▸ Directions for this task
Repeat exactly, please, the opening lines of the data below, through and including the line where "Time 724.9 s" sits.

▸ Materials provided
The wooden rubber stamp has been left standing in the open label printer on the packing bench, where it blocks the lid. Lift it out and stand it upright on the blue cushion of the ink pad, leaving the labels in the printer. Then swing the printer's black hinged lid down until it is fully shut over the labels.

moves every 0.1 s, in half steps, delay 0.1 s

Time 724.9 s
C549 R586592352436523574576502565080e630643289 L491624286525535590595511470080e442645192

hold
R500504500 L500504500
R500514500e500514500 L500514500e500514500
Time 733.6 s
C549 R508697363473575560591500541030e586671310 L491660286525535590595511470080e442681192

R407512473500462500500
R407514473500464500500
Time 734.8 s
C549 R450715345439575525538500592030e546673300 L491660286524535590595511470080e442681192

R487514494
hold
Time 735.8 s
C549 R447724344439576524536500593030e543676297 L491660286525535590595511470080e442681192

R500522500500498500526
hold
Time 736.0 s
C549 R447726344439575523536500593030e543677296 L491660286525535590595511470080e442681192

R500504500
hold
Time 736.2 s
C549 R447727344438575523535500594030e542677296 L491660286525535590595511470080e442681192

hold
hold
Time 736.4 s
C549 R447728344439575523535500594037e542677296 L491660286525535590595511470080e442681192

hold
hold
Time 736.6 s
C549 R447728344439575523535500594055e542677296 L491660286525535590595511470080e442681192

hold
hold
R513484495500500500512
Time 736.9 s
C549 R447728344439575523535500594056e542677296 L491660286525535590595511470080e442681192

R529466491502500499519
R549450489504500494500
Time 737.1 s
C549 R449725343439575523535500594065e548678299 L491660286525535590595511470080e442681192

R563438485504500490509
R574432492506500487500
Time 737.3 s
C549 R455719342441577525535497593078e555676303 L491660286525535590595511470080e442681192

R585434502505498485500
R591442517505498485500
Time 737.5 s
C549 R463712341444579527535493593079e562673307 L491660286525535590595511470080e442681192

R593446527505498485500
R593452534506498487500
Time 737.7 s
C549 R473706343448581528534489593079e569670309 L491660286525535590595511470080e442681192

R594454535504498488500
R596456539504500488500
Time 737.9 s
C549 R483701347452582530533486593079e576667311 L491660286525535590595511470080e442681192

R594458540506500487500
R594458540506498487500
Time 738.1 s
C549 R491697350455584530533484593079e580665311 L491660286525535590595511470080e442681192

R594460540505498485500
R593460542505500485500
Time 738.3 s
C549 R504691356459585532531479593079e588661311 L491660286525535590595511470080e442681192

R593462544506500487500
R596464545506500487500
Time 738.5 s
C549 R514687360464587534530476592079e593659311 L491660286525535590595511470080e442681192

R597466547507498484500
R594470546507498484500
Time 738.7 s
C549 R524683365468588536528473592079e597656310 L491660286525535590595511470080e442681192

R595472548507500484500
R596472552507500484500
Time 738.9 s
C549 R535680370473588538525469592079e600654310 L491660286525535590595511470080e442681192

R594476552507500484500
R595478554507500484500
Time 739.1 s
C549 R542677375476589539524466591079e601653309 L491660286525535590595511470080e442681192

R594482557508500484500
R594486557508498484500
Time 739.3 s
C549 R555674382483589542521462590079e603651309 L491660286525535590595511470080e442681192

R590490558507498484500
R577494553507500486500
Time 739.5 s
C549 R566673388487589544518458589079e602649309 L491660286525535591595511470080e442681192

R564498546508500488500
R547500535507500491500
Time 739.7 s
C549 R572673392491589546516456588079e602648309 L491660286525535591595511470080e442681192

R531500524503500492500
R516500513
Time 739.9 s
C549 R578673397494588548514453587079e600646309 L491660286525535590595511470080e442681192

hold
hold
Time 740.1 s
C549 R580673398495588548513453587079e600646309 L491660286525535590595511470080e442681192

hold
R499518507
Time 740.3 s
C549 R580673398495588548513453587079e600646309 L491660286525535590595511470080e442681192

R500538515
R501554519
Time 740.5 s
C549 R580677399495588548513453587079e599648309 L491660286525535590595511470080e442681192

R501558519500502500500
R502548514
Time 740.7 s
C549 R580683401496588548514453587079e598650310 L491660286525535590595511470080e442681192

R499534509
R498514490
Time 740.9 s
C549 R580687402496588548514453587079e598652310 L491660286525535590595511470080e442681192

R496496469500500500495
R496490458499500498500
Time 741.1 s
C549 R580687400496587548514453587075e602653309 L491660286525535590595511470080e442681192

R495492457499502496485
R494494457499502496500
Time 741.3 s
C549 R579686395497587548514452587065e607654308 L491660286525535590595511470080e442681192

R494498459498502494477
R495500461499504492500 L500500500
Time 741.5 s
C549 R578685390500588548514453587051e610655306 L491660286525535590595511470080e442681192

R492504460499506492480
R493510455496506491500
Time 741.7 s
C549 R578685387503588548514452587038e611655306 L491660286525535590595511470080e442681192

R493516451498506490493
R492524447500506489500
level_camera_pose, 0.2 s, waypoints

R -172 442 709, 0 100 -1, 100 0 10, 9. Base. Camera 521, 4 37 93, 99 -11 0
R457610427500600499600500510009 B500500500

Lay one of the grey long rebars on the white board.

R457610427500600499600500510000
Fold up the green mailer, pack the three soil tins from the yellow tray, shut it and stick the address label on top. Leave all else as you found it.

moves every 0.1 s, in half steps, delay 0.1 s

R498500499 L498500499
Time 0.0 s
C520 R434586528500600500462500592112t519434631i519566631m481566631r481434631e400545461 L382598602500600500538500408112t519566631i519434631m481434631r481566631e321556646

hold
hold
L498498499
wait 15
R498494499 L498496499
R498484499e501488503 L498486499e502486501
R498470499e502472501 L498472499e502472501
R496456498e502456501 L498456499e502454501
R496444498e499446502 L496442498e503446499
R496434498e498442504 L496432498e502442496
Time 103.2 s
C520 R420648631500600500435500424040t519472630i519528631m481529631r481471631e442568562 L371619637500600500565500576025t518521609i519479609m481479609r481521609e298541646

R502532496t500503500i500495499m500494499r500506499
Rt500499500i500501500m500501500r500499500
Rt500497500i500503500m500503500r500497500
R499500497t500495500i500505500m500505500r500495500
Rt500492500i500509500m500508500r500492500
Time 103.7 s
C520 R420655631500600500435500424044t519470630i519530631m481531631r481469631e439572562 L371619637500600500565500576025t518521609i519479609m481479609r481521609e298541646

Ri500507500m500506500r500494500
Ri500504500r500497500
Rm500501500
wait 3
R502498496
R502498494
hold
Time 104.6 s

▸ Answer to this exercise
The wooden rubber stamp has been left standing in the open label printer on the packing bench, where it blocks the lid. Lift it out and stand it upright on the blue cushion of the ink pad, leaving the labels in the printer. Then swing the printer's black hinged lid down until it is fully shut over the labels.

moves every 0.1 s, in half steps, delay 0.1 s

Time 724.9 s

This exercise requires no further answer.